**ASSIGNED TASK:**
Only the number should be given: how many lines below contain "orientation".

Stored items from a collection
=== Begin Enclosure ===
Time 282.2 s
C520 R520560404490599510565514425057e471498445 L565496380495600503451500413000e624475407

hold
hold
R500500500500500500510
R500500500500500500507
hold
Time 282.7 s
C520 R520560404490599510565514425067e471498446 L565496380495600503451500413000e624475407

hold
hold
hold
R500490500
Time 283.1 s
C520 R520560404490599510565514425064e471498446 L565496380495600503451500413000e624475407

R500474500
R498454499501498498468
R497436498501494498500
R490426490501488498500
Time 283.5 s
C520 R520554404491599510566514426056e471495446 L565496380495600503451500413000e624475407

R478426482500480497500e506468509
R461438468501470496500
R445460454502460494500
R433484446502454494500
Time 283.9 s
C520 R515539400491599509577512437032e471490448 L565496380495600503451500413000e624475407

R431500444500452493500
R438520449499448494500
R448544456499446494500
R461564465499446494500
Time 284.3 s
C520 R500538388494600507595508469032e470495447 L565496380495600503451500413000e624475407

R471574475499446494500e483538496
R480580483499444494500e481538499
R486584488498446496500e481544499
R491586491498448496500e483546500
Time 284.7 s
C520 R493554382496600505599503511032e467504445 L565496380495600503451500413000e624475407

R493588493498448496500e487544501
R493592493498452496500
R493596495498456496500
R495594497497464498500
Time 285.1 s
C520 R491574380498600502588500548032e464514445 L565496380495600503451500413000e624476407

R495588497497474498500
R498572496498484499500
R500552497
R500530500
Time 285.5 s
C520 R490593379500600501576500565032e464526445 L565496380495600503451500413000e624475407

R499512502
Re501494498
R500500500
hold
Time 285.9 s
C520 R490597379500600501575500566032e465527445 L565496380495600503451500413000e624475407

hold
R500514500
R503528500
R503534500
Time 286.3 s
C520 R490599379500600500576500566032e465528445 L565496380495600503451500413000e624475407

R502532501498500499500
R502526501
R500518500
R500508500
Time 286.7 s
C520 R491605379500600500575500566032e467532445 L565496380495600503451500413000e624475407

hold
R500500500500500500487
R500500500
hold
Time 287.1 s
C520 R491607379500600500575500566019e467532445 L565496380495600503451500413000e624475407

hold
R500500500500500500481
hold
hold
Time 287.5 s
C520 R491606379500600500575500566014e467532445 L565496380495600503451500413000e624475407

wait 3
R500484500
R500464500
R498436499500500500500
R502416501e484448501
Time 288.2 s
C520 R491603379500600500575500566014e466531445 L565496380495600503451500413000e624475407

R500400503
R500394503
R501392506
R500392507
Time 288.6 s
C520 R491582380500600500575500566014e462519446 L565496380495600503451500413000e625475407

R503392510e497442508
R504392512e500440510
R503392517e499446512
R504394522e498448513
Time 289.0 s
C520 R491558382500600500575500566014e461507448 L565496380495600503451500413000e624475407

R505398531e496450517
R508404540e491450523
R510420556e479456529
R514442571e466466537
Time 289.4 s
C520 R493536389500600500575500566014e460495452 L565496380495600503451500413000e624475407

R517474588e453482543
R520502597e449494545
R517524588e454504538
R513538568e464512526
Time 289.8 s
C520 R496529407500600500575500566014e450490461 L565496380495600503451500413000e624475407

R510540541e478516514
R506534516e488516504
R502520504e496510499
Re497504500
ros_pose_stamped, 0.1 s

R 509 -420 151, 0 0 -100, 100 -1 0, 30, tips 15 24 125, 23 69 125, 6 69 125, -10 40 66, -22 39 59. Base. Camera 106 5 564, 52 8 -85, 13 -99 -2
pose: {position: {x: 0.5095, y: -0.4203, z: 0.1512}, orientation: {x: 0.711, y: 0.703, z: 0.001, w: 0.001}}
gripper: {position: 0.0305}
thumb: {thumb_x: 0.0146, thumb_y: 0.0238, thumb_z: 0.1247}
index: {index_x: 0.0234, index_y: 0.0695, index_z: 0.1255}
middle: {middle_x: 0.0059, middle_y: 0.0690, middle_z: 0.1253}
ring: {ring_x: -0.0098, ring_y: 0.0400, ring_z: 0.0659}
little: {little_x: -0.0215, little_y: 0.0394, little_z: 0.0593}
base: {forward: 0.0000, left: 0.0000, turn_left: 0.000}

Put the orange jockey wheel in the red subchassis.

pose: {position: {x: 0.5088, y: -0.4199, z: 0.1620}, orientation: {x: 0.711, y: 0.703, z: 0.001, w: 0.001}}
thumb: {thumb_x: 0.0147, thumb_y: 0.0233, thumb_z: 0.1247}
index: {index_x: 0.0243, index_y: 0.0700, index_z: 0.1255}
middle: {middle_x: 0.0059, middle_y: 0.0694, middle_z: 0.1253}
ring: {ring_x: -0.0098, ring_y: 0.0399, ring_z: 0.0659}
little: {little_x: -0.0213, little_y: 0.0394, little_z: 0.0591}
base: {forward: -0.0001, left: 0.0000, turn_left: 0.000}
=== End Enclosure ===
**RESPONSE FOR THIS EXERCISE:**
2